Greek film director (born 1977)

Spiros Stathoulopoulos (Σπύρος Σταθουλόπουλος; born 1978) is a Greek-Colombian film director best known for the continuously shot thriller PVC-1 (2007) and Meteora (2012).

== Biography ==

Spiros Stathoulopoulos was born in Greece and moved to Colombia at the age of 8. Already at school he developed interest to cinema and at the age of 14 won and award for his short meter film Dimension. Stathoulopoulos studied film-making in Colombia, then at the California State University.

PVC-1 debuted at the 60th Cannes Film Festival in the Quinzaine des Réalisateurs and won numerous international awards including the FIPRESCI Prize at the Thessaloniki International Film Festival.

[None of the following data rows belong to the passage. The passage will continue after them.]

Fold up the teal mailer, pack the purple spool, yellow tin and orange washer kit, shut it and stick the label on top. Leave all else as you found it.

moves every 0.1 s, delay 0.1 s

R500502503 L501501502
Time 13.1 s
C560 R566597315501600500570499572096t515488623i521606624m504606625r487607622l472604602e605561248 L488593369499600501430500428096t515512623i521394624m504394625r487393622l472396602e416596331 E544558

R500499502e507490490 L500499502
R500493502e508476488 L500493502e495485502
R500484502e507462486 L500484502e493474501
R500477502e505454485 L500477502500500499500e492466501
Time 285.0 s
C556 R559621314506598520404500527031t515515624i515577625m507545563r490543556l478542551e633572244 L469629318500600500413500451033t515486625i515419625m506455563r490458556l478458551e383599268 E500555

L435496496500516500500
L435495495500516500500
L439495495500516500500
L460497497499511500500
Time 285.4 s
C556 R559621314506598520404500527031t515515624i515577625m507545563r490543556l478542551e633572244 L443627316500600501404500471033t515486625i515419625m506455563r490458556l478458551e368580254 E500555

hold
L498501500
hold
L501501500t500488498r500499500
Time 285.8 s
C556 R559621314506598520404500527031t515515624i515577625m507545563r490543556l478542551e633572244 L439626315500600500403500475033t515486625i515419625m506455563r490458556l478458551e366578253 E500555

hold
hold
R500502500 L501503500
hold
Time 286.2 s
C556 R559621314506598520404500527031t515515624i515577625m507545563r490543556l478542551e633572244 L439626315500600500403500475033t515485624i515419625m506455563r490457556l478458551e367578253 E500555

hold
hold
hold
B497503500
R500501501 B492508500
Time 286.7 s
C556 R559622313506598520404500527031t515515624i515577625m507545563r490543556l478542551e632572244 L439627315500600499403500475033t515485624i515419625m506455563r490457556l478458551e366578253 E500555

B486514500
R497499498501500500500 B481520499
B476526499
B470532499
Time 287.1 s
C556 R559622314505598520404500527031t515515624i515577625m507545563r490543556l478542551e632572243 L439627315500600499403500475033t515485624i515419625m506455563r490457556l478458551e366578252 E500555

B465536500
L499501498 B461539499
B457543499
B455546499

Meteora, his second film, was nominated for the Golden Bear at the 62nd Berlin International Film Festival.

His segment Killing Klaus Kinski (2016), from the Colombian omnibus film Amazonas, competed in the 2017 Clermont-Ferrand International Short Film Festival, as well as other international festivals in 2018 and 2019.

His next project (working title Godard Knows The Truth) was pitched at the Les Arcs Coproduction Village.

His next feature, Cavewoman, was released in 2022. A modern interpretation of Euripides's Electra, it starred Angeliki Papoulia as a protagonist, a female resistance fighter during the Nazi invasion of Greece. At the 63d Thessaloniki International Film Festival it won the JF Costopoulos Foundation Award.